In Python, I can get the the second-to-last value of an array using a nice syntax:

``````>>> ix = -2
>>> lst = [10, 20, 30, 40]
>>> lst[ix]
30
``````

but I can’t do this in Julia:

``````julia> lst = [10, 20, 30, 40];
julia> ix = end - 2
ERROR: syntax: unexpected "end"
julia> lst[ix]
``````

which means I need access to the array in order to specify the index location that I want.

I can do

``````julia> lastbutn(n) = a-> a[end-n]
julia> lastbutn(1)(lst)
30
``````

but this is awkward.

It looks like the `end-1` syntax only works inside of square brackets. Is there a way to make this easier?

1 Like

`lastindex(a)-2` is the equivalent to `end-2` outside of an indexing expression.

6 Likes

You can do it without needing a reference to `a` by making a struct called `Last` or something, and defining the appropriate methods (`Base.to_indices` among others). This is how Base’s `Colon()` works as well as InvertedIndices.jl’s `Not`. I played around with this a couple of years ago to make ModularIndices.jl which provides a `Mod` struct to do wrap-around indexing:

``````julia> using ModularIndices

julia> A = rand(3)
3-element Array{Float64,1}:
0.523471984061487
0.3975791533002422
0.3230510641200286

julia> A[Mod(4)]
0.523471984061487

julia> A[4]
ERROR: BoundsError: attempt to access 3-element Array{Float64,1} at index [4]
Stacktrace:
[1] getindex(::Array{Float64,1}, ::Int64) at ./array.jl:729
[2] top-level scope at none:0
``````

This is not very useful because as I later learned you can do `A[mod1(4, end)]` without a package to get this kind of behavior! (Although of course that syntax is only valid within the indexing expression, so the advantage of the package is that you can do `ind = Mod(4)` without a reference to the array, same as in the question here). But anyway, you could do the same thing with a `Last` struct so that say `Last(n)` would give `v[Last(n)] == v[end - n]`.

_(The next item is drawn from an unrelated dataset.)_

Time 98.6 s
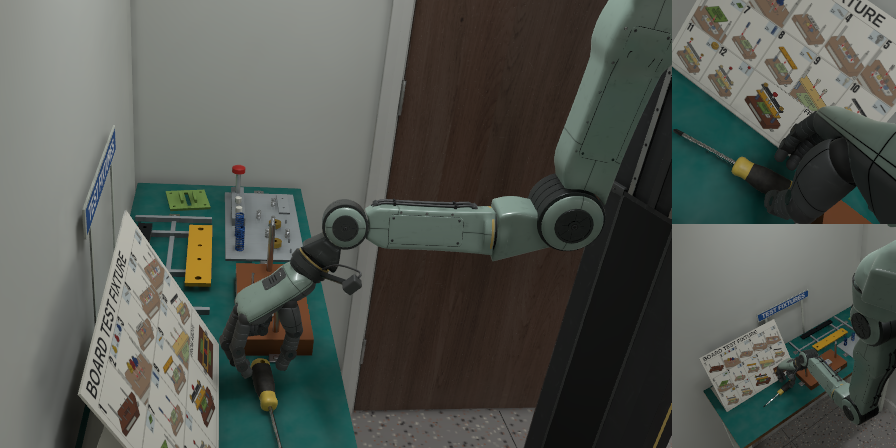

edit: I said the methods needed were "`Base.to_indices` among others", but after looking again at the source code of ModularIndices, it looks like that’s the only method needed! Though probably `Base.checkbounds` is good to define too, to say when the access is inbounds or not. It’s only a few lines of code so I think it should be pretty easy to define your own. InvertedIndices is a bit longer and more complicated because it’s doing a more complicated operation.

2 Likes

Unfortunately this needs a reference to `a` which isn’t always available. (In Python I can specify “next-to-last index” without needing that reference – just `ix = -2`.)

This seems like the right solution.

Maybe something like

``````struct LastBut{T}
n::T
end

getindex(a::AbstractArray, lb::LastBut) = a[lastindex(a) - lb.n]
``````

The package EndpointRanges.jl does exactly this. Plus methods to allow things like `iend-2` to adjust what’s stored. (Although maybe it was written before Base handled this? Certainly before `begin` worked.)

6 Likes

Yeah, exactly. `Base.to_indices` is just a way to intercept indexing at a different level to be able to make it work for e.g. any dimension of a multidimensional array.

I think it would be nice for Julia to move away from being “indexed from 1” toward “abstract” indexing: currently people usually use `a[3]` even when they mean more generally `a[begin+2]`. I wonder if there’s a way to encourage index-generic programming like this.

Abstract indexing works completely if you want to use it, doesn’t it?

For convenience it is still nice to use numbers, but in packages it would be nice if we stick to the generic way.

It is up to the coder at this point; I imagine that older code will be updated on demand (by someone making a PR when they need it), but pretty much all new code should the relevant generic constructs.